In the on-line covering problem for covering the unit cube by cubes, we
are given a sequence of smaller cubes of side lengths *s*_{1},
*s*_{2},...,*s*_{n}, and we have to place them
in such a way that the whole unit cube in *d*-dimensional Euclidean
space is covered if possible. The cubes are axis-parallel, they are allowed
to overlap, but the algorithm must place the *i*-th cube before knowing
the future cubes *s*_{i}_{+1}, *s*_{i}_{+2},...
We describe algorithms which are guaranteed to find a covering on-line
provided that the total volume (the sum of *s*_{i}^{d})

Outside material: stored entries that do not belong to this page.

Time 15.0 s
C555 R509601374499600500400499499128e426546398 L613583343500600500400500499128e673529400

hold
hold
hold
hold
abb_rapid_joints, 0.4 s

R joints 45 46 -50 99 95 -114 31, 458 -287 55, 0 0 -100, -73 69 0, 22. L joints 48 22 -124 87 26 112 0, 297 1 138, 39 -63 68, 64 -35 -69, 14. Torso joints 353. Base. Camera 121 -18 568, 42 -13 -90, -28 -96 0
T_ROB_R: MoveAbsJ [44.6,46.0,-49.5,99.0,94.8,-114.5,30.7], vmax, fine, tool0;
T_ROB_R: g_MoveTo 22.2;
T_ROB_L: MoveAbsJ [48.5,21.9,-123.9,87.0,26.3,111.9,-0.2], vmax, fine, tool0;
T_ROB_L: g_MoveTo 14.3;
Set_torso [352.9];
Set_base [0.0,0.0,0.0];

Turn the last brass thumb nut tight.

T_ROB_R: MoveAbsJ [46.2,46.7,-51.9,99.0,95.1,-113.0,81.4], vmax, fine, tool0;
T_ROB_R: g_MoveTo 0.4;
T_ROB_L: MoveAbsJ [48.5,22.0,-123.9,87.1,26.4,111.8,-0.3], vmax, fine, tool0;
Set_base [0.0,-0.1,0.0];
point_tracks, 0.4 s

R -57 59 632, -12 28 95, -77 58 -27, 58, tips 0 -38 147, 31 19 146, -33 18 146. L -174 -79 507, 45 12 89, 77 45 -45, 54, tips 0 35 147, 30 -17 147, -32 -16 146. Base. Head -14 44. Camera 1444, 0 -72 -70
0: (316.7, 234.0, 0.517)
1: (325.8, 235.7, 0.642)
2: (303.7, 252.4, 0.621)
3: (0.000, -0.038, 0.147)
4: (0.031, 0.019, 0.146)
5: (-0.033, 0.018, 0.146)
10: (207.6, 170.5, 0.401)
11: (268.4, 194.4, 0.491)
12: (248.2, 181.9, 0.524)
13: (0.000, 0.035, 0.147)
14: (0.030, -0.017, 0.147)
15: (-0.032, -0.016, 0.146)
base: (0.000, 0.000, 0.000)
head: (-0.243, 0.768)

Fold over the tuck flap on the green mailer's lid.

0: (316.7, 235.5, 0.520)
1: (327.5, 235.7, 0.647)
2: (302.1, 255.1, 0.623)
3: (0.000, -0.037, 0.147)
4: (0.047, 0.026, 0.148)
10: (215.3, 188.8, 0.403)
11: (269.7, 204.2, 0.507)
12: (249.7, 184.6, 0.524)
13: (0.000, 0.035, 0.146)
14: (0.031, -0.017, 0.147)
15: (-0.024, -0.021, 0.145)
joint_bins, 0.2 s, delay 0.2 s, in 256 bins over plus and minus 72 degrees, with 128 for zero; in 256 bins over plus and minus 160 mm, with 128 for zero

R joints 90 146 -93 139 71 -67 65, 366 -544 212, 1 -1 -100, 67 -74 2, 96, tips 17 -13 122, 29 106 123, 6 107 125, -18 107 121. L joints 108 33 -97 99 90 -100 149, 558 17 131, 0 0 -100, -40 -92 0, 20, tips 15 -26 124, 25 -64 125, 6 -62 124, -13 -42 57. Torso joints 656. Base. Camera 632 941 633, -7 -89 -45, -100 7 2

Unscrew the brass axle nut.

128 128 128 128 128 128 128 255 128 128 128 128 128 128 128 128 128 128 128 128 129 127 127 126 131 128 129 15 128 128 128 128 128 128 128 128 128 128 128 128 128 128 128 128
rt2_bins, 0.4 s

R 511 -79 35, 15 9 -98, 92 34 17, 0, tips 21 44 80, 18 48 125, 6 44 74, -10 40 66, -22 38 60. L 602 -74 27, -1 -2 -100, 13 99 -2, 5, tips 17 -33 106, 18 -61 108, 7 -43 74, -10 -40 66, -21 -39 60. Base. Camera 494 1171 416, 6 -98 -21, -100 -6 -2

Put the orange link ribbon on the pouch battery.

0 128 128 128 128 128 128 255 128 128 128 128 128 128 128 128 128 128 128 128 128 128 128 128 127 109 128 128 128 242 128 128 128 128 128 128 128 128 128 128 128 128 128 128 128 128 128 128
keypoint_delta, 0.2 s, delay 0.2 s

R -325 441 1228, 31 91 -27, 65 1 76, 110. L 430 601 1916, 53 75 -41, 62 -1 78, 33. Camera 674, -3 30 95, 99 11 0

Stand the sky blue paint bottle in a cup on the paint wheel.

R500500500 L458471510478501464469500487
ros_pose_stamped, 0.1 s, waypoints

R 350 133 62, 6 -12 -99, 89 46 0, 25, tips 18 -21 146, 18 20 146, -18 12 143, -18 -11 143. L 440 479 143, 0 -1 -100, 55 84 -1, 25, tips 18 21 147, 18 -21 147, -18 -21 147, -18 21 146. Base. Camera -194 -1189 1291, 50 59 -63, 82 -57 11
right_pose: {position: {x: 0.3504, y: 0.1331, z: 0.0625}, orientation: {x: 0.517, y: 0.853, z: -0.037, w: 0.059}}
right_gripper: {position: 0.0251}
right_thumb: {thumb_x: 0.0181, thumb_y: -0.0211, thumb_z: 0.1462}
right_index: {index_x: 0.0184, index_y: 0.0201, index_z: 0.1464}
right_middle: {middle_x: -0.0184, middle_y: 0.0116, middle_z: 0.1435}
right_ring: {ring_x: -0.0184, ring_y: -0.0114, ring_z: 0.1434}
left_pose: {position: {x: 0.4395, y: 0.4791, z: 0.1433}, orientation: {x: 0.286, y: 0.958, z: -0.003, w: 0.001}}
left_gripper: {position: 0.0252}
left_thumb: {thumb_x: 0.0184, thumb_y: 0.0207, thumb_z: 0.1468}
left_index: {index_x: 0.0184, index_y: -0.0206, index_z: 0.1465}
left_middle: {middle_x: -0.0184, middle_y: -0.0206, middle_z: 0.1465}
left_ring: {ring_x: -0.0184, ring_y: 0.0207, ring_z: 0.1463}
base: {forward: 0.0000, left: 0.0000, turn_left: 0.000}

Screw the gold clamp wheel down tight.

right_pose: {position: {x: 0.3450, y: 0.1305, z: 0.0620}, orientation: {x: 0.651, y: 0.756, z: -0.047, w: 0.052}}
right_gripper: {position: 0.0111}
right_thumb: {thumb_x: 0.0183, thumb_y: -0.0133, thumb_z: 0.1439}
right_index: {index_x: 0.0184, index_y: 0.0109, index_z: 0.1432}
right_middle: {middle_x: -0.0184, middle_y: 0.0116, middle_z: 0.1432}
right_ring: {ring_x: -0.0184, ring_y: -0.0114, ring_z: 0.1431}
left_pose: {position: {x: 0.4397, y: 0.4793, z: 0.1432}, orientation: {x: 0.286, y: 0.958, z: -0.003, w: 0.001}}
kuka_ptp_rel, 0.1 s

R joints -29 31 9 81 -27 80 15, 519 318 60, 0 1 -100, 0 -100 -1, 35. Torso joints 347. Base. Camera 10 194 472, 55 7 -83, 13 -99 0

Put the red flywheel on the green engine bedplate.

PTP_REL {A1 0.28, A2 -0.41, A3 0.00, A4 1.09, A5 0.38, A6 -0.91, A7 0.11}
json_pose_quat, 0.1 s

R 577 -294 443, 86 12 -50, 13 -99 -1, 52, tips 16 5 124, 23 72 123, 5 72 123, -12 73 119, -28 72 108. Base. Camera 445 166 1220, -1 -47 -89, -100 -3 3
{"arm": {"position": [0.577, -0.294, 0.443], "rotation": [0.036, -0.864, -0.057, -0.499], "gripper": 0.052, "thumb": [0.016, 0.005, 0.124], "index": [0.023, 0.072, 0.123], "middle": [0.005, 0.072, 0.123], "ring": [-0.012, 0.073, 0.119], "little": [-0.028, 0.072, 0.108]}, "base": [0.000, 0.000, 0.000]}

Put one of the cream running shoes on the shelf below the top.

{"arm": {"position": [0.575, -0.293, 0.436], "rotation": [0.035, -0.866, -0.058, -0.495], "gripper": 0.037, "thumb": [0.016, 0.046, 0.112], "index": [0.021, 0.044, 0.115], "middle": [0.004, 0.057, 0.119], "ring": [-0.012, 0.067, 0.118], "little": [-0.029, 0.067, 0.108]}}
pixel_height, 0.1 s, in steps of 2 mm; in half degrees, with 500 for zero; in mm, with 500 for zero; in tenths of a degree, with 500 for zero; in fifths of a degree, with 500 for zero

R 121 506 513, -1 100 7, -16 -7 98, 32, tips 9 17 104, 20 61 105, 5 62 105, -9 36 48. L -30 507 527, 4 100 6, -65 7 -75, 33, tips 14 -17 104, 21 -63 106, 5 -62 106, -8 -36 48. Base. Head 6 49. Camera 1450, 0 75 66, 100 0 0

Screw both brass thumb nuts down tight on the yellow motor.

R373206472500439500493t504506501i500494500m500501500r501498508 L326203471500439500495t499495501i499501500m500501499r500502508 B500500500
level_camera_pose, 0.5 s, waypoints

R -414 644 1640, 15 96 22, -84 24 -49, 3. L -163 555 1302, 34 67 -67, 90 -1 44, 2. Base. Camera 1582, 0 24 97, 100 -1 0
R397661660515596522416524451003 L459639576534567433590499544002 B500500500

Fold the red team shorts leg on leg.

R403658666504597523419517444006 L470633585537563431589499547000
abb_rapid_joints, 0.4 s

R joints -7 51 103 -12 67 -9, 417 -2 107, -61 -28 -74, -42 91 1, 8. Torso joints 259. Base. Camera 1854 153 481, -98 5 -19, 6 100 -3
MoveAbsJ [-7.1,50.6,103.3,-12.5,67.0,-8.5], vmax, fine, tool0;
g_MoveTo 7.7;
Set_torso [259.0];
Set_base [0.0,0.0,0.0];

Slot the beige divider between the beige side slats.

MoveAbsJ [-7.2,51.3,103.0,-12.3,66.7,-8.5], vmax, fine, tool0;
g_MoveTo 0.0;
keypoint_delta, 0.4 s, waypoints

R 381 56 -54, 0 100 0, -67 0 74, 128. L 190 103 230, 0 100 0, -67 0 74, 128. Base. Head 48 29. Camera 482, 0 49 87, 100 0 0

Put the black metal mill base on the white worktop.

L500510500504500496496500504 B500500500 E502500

is at least 2^{d}+3. (The true bound is actually a little
smaller.) This performance guarantee is quite strong, considering that
the existence of an (off-line) covering can only be ensured if the total
volume is at least 2^{d}-1. The best previous on-line bound
was 4^{d}, due to Wlodek Kuperberg.

We reduce this problem to an online interval covering problem for *q*-adic
intervals. In this problem, we have to cover the unit interval [0,1] by
intervals whose sizes are negative powers of *q*. The endpoints of
an interval of side length *q*^{-k} are restricted
to fall on multiples of *q*^{-k}. For this class of
problems, we consider a kind of simple on-line algorithm, the so-called
"method of the *n*-th segment", for some integer *n*>1. We give
performance guarantees for these algorithms, and show that the cases *n*=*q*+1,
*n*=*q*+2, and *n*=*q*+1 give the best results, depending
on *q*. For *q*=2^{d} these methods carry over
to the covering problem for *d*-dimensional cubes whose side lengths
are powers of 2.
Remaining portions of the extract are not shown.